The worker allocates one Arrow IPC shared-memory cache per process at init (ArrowIpcSharedMemoryCache::new(), budget NOETL_IPC_CACHE_BUDGET_BYTES, default 256 MB). The cache stages call.done results that exceed the broker's 100 KB inline budget into POSIX shared-memory regions backed by /dev/shm (via the shared_memory crate's shm_open+ftruncate+mmap).

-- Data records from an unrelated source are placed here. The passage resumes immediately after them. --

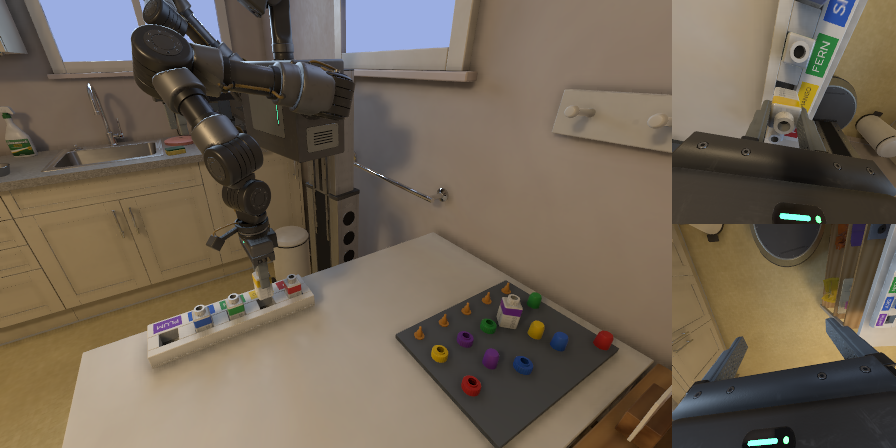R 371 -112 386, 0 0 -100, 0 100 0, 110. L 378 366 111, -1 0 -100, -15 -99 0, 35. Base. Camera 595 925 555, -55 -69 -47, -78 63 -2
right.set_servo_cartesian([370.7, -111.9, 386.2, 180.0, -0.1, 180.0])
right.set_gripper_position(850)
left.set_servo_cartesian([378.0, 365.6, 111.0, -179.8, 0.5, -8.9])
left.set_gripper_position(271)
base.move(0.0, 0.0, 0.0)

The Kubernetes container-runtime default for /dev/shm is a 64 MiB tmpfs. When the cache writes past 64 MiB the store page-faults against the full tmpfs and the kernel delivers SIGBUS — the worker dies with exit code 135 and crash-loops. Mount a memory-backed emptyDir at /dev/shm sized above the cache budget:

spec:
  containers:
    - name: noetl-worker
      env:
        - name: NOETL_IPC_CACHE_BUDGET_BYTES
          value: "268435456"   # 256 MiB — pin next to sizeLimit below
      volumeMounts:
        - name: dshm
          mountPath: /dev/shm
      resources:
        limits:
          memory: "768Mi"      # >= sizeLimit + worker RSS
  volumes:
    - name: dshm
      emptyDir:
        medium: Memory
        sizeLimit: 320Mi        # >= NOETL_IPC_CACHE_BUDGET_BYTES + headroom

Three values move together and must stay coherent:

Value Constraint
NOETL_IPC_CACHE_BUDGET_BYTES the cache budget (256 MiB default)
/dev/shm emptyDir sizeLimit > the budget (320Mi = budget + 64Mi headroom for tmpfs page rounding)
container memory limit > sizeLimit + worker RSS (768Mi); the tmpfs is charged to the pod cgroup

If you raise the cache budget, raise the sizeLimit and the memory limit in lockstep. The committed manifests wiring this up live in noetl/ops ci/manifests/noetl/worker-*.yaml (fixed in ops#193).

Health probes

Probe Path Initial delay Period Failure threshold Effect
Liveness /healthz 10s 10s 3 Pod restart
Readiness /readyz 5s 5s 3 Removed from Service endpoints (only relevant if the metrics port is fronted by a Service)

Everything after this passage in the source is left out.